那似乎是一座宫殿的残骸,规模不大,但建造得颇为精巧。虽然大部分都已坍塌,只剩下些断壁残垣和几根孤零零的石柱,但从那残存的飞檐斗拱和雕刻纹饰来看,与之前幽煞教那种阴森诡异的风格截然不同,反而透著一股中正平和、古朴大气的气息。
“不是幽煞教……”陆珩走近些,仔细观察那些残存的雕刻,多是些云纹、瑞兽,以及一些他看不太懂的、似乎与星辰运转有关的图案。
他走到那几根尚且矗立的石柱前,发现柱子上也刻满了密密麻麻的符文。这些符文与鬼面令牌、幽煞教石碑上的扭曲符號完全不同,线条流畅而富有韵律,隱隱与周天星辰呼应。
他尝试著將一丝星辰真气注入一根石柱。
石柱微微一颤,表面那些符文竟逐一亮起了微弱的、如同星光般的光芒!虽然光芒很淡,却给人一种稳固、浩瀚的感觉。
与此同时,他怀里的天穹令,似乎也受到了牵引,散发出的温热感明显了一丝。
“这地方……与星辰有关?和天穹令有关联?”陆珩心中震动。难道这处遗蹟,与上古时期某个修炼星辰之力的宗门有关?

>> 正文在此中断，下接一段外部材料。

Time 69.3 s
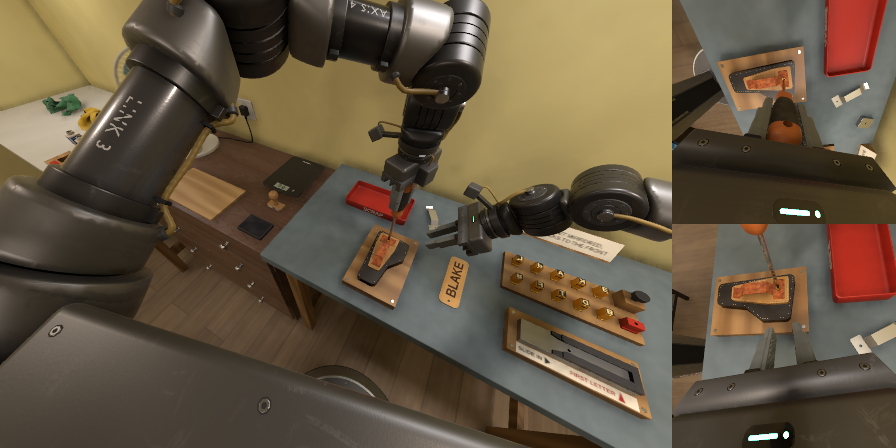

他在这片废墟中仔细搜寻,希望能找到更多线索。在一处半塌的偏殿角落,他拨开瓦砾,发现了一块保存相对完好的玉简。
玉简入手温润,散发著淡淡的灵气波动。他小心地將精神力探入其中。
大量的信息涌入脑海——並非功法秘籍,而是一些零散的记载,关於一个名为“星辉阁”的小型宗门。这星辉阁信奉周天星辰,修炼星辰之力,与世无爭,只是在此隱居潜修。玉简中还提到了“巡星使”、“镇守四方”等零星字眼,似乎这星辉阁还担负著某种观察或者守护的职责。

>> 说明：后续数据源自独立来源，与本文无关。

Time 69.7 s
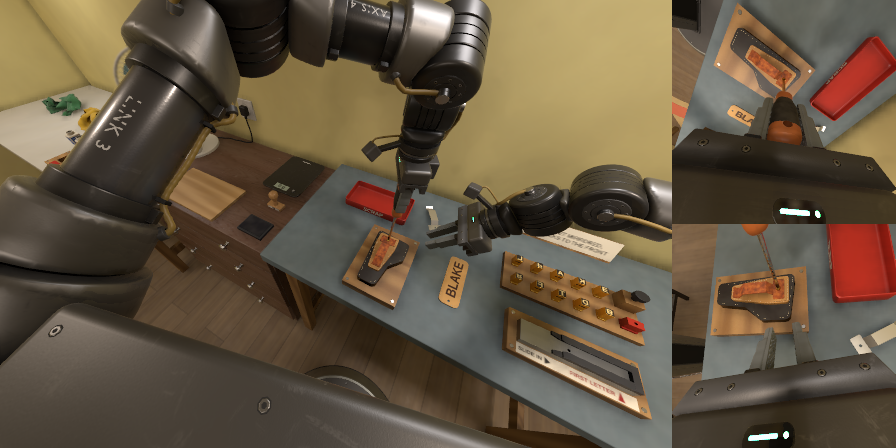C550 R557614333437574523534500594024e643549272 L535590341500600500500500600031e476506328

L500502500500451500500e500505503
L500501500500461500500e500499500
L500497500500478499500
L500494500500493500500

最后,玉简中的信息戛然而止,只留下一段充满遗憾和无奈的记载,提及“大劫降临,天倾地覆,阁主携眾弟子奔赴天穹,自此……杳无音讯。”
天穹?
陆珩心中一动,再次握紧了怀中的天穹令。这“天穹”,是否与天穹令、与天穹古城有关?
这星辉阁的消失,似乎也与那场未知的“大劫”有关。而幽煞教的覆灭,同样是在上古时期。
这片山脉,到底埋藏了多少上古秘辛?
他收起玉简,心情久久不能平静。原本只是想找个出路,却仿佛一步步踏入了一个越来越深的谜团之中。
就在他沉思之际,旁边的灰牙忽然用鼻子使劲嗅了嗅,然后低吼著,用爪子刨开了一处堆积的瓦砾。
陆珩走过去,只见瓦砾下,掩埋著一具早已化作白骨的尸骸。尸骸保持著盘膝而坐的姿势,身上的衣物早已风化,但在其指骨间,却紧紧攥著一块巴掌大小、非金非玉、刻著复杂星图的令牌!
那令牌的样式,与他手中的天穹令,竟有五六分相似!只是更加古朴,上面的星图也略有不同,散发著一种沧桑悠远的气息。
陆珩小心地將令牌取出。令牌入手微沉,一股精纯平和的星辰之力缓缓流入他体內,让他精神一振。
“这也是……天穹令?或者说是星辉阁的身份令牌?”陆珩看著手中这块意外的收穫,又看了看那具尸骸,对其躬身一礼。
“前辈安息,此物晚辈暂且保管,若有机缘,必不负星辉阁之名。”
他將这块新的令牌也收了起来。虽然还不知道具体用途,但既然是星辉阁遗物,又与星辰之力相关,定然不是凡品。
站在星辉阁的废墟中,手握两枚不同的令牌,陆珩只觉得前方的迷雾似乎散开了一些,却又露出了更多未知的轮廓。
这山脉,是囚笼,是战场,也是埋藏著无数传承与秘密的宝藏。而他的路,似乎才刚刚开始。